Fast forward to yesterday, when I talked with Michael Crusoe about various
ideas. We settled on using Docker to bundle together the software
needed to run the full paper pipeline
for the streaming paper. The paper was already highly replicable
because we had used my lab's standard approach to
replication (first executed three years ago!) This wasn't a
terribly ambitious use of Docker but seemed like it could be useful.
In the end, it turned out to be super easy! I installed Docker on an
AWS m3.xlarge, create a Dockerfile,
and wrote up some instructions.
The basic idea we implemented is this:
- install all the software in a Docker container (only needs to be done once,
- clone the repository on
the host machine;
- copy the raw data into the pipeline/ sub-directory of the paper
- run the docker container with the root of the paper repository (on the
host, wherever it might be) bound to a standard location ('/paper') in
- voila, raw data in, analyzed results out!
(The whole thing takes about 15 hours to run.)
The value proposition of Docker for data-intensive papers
So what are my conclusions?
I get the sense that this is not really the way people are thinking
about using Docker in science. Most of what I've seen
has to do with workflows, and I get the sense that the remaining
people are trying to avoid issues with software packaging. In this
case, it simply didn't make sense to me to break our workflow steps
for this paper out into different Docker images, since our workflow
only depends on a few pieces of software that all work together well.
(I could have broken out one bit of software, the Quake/Jellyfish
code, but that was really it.)
I'm not sure how to think about the volume binding, either - I'm
binding a path on the Docker container directly to a local disk, so
the container isn't self-sufficient. The alternative was to package
the data in the container, but in this case, it's 15-20 GB,
which seemed like too much! This dependence on external data does
limit our ability to deploy the container to compute farms though,
and it also means that we can't put the container on the Docker hub.
The main value that I see for this container is in not polluting my
work environment on machines where I can run Docker. (Sadly this does
not yet include our HPC at MSU.) I could also use a Project Jupyter
container to build our figures, and perhaps use a separate Latex
container to build the paper... overkill? :).
One nice outcome of the volume binding is that I can work on the
Makefile and workflow outside of the docker container, run it all
inside the container, and then examine the artifacts outside of the
container. (Is there a more standard way to do this?)

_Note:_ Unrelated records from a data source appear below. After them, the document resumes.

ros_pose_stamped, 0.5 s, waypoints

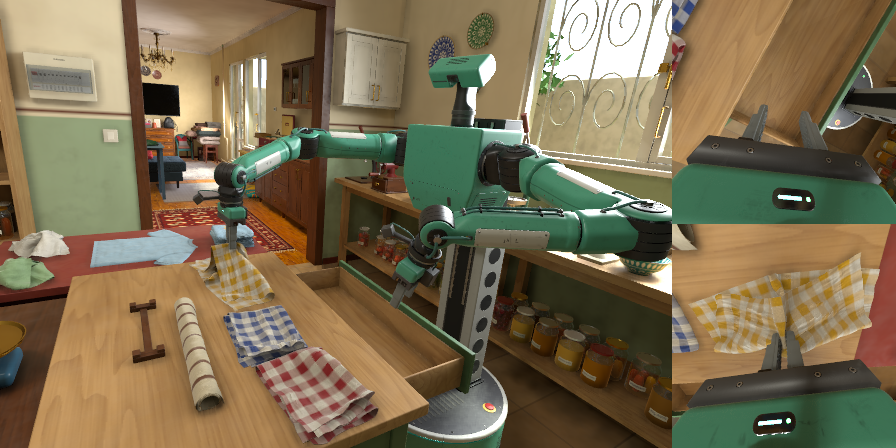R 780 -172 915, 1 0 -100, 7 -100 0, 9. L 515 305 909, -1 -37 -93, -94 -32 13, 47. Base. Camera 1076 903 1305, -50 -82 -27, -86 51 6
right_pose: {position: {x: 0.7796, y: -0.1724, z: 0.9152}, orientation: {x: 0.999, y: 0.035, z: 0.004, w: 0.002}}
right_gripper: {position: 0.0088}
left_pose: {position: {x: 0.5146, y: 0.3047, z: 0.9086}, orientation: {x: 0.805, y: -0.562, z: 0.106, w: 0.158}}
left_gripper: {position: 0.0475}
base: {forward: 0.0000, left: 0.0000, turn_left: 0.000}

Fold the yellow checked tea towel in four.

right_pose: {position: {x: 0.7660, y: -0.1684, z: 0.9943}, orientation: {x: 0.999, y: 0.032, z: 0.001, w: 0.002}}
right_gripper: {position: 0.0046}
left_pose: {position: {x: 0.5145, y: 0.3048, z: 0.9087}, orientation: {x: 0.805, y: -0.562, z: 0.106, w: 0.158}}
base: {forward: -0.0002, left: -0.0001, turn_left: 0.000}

I also really like the explicit documentation of the install and
execution steps. That's super cool and probably the most important
bit for paper replication. The scientific world would definitely be a
better place if the computational setup for data analysis and modeling
components of papers came in a Dockerfile-style format! "Here's the
software you need, and the command to run; put the data here and push
the 'go' button!"
I certainly see the value of docker for running many different
software packages, like nucleotid.es does. I
think we should re-tool our k-mer counting benchmark paper to use
containers to run each k-mer counting package benchmark. In fact, that
may be my next demo, unless I get sidetracked by my job :).
I'm really intrigued by two medium-term directions -- one is the
bioboxes-style approach for connecting
different Docker containers into a workflow, and the other is the
nucleotid.es approach for benchmarking
software. If this benchmarking can be combined with github repos ("go
benchmark the software in this github project!") then that might
enable continuously running testing and benchmarks on a wide range of
Longer term, I'd like to have a virtual computing environment in which
I can use my Project Jupyter notebook running in a Docker environment
to quickly and easily spin up a data-intensive workflow involving N
docker containers running on M machines with data flowing through them
like so. I can already do this with AWS but it's a bit clunky; I
foresee a much lighter-weight future for ultra-configurable computing.
In the shorter term, I'm hoping we can put some expectations in place
for what dockerized paper replication pipelines might look like.
(Hint: binary blobs should not be acceptable!) If we have big
data sets, we probably don't want to put them on the Docker Hub; is
the right solution to combine use of a data repository (e.g. figshare)
with a docker container (to run all the software) and a tag in a
github repository (for the paper pipeline/workflow)?
Now, off to review that paper that comes with a Docker container... :)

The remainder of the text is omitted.